Viable Disc Allograft Supplementation in Patients With Chronic Low Back Pain (VAST Trial): Interim 36-month Results of an Open-label Extension Study

Monday, March 6, 2023

4:21 PM – 4:30 PM

Location: Phoenix Convention Center, 222C

Featured Presenter(s)

Islam Fayed, DO

Clinical Fellow
Clinical Radiology of Oklahoma

Disclosure information not submitted.

Author/Co-author(s)

Douglas Beall, MD

Chief of Radiology Services
Clinical Radiology of Oklahoma

Disclosure(s):

Islam Fayed, DO: No financial relationships to disclose

Purpose: Available treatment for discogenic back pain has limited effectiveness and durability. Previously reported at 12 months, clinical improvements in pain and function were achieved in both the investigational allograft and saline groups of the VAST randomized controlled trial. An open-label extension study is in progress. We report outcomes in patients who completed the 36-month follow-up.

Materials and Methods:

The study was conducted in 218 patients with 1or 2 level degenerative lumbar disc disease and refractory chronic low back pain. At 12 months, patients could continue in an open-label extension study for up to 36 months, with an interim visit at 24 months. In this interim analysis, we assessed mean change from baseline in VAS and ODI scores and categorical responder status. To minimize confounding, we compared these 36-month data with results from prior time points in this population only.

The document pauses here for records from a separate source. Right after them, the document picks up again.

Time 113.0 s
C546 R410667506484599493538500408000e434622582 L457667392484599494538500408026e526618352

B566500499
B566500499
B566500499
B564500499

VIVEX Biologics, Inc. sponsored this study and contributed to study design, data monitoring, statistical analysis, and reporting of results and paid for independent data collection, core laboratory, and EDC services. All authors had complete access to data and were provided all analyses requested.

Results:

Nine of 12 sites participated in the extension; outcome data were entered for 50 patients at 36 months (allograft-treated, n=46; saline-treated, n=4). The 36-month completer population within each study arm was similar to the intent-to-treat population in age, sex, race, ethnicity, body mass index, and smoking status. In the allograft-treated group, change from baseline in VAS score (mean [95% CI]) at month 36 was -35.35 (± 25.39). Success rates in the allograft-treated group show that patients continued to have clinically meaningful benefits through 36 months in both pain and function, with 60% of patient reporting ≥ 50% improvement in pain and more than 70% of the patients had a ≥ 20 point reduction in ODI in VAS at 36 months.

Conclusion:

Patients treated with viable disc tissue allograft for degenerated lumbar discs showed sustained clinical benefits at 3 years following treatment. This interim analysis suggests that viable disc tissue allograft might be a durable, nonsurgical treatment for patients with chronically painful degenerated lumbar discs.